# Django Media Files

In Django, media files can be defined as those files which are uploaded by the users. For examples:
1. Profile Picture uploads
2. File Uploads and many more ...

#### Configurations
On our Django settings `settings.py` we add `MEDIA_URL` and `MEDIA_ROOT` settings
```
MEDIA_URL='/media/'
MEDIA_ROOT = BASE_DIR /'media' 
```
or 
```
MEDIA_ROOT = '/var/www/media/' 
```
> Note: `MEDIA_ROOT` is the folder where your file gets saved.

#### Creating a URL configurations so serve uploaded files
In static files serving, Django would provide us with a way to serve static files automatically, But to serve the media files we will need to create a URL configurations to serve all media files from `MEDIA_ROOT`
```py
from django.conf import settings
from django.conf.urls.static import static

urlpatterns = [
     # rest of project url patterns
]
if settings.DEBUG: 
    urlpatterns += static(settings.MEDIA_URL,
                          document_root=settings.MEDIA_ROOT)

``` 
> Note: we serve media files like this on local development environment only, on production servers we use a different approach. We serve these assets directly through the webserver.

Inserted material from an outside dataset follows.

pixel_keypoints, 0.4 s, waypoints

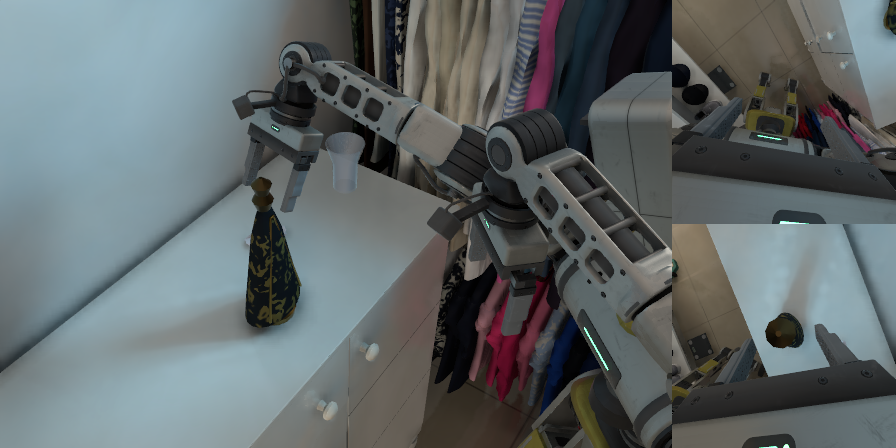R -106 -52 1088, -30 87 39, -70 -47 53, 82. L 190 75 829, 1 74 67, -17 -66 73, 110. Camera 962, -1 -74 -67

> Just to try if everything is working, you can create a sample file(`image.jpg`) inside the `MEDIA_ROOT` directory, and check if Django is serving it at `/media/image.jpg`

#### Simple File Upload in Django

- When files are submitted from HTML form to server, the file data can be accessed from `request.FILES` on Django views. `request.FILES` is a dict like object
- Each key in `request.FILES` is the name from `<input type="file" name="">`
- It's mandatory for the HTML forms to have the attribute `enctype="multipart/form-data"`
- Form must be submitted using `POST` method
- Django has proper model fields `ImageField` and  `FileField` for handling file uploads
- These uploaded files are stored on filesystem `(MEDIA_ROOT)` and only the reference of file is stored in `ImageField` or  `FileField` in Database. So basically these fields are abstraction created by Django to help us deal with file uploads but deep down they are just the `CharField` on database side

Example: A basic file uploads, and handling the file uploads manually on the Django side

on HTML side,
```
<!-- image-uploads.html -->
<form method="post" enctype="multipart/form-data">
    {% csrf_token %}
    <input type="file" name="image">
    <input type="submit" value="submit">
</form>
```
on Django view side,

```py
from django.core.files.storage import FileSystemStorage
from django.http import HttpResponse
from django.shortcuts import render

def image_upload(request):
    if request.method == 'POST' and request.FILES['image']:
        image = request.FILES['image']
        fs = FileSystemStorage()

        # save the image on MEDIA_ROOT folder
        file_name = fs.save(image.name, image)

        # get file url with respect to `MEDIA_URL`
        file_url = fs.url(file_name)
        return HttpResponse(file_url)
    else:
        # render the form
        return render(request, "image-uploads.html")
```

That't it, now we can process file uploads in Django, save it to the `MEDIA_ROOT` location automatically using `FileSystemStorage()` 

> When using Django model and fields with `ImageFiled` or `FileField` we don't need to perform the file processing/saving manually like we did just now. Simply we would assign the file to the field, and call the model.save() method like we generally do. I will talk about it in detail in some other tutorial.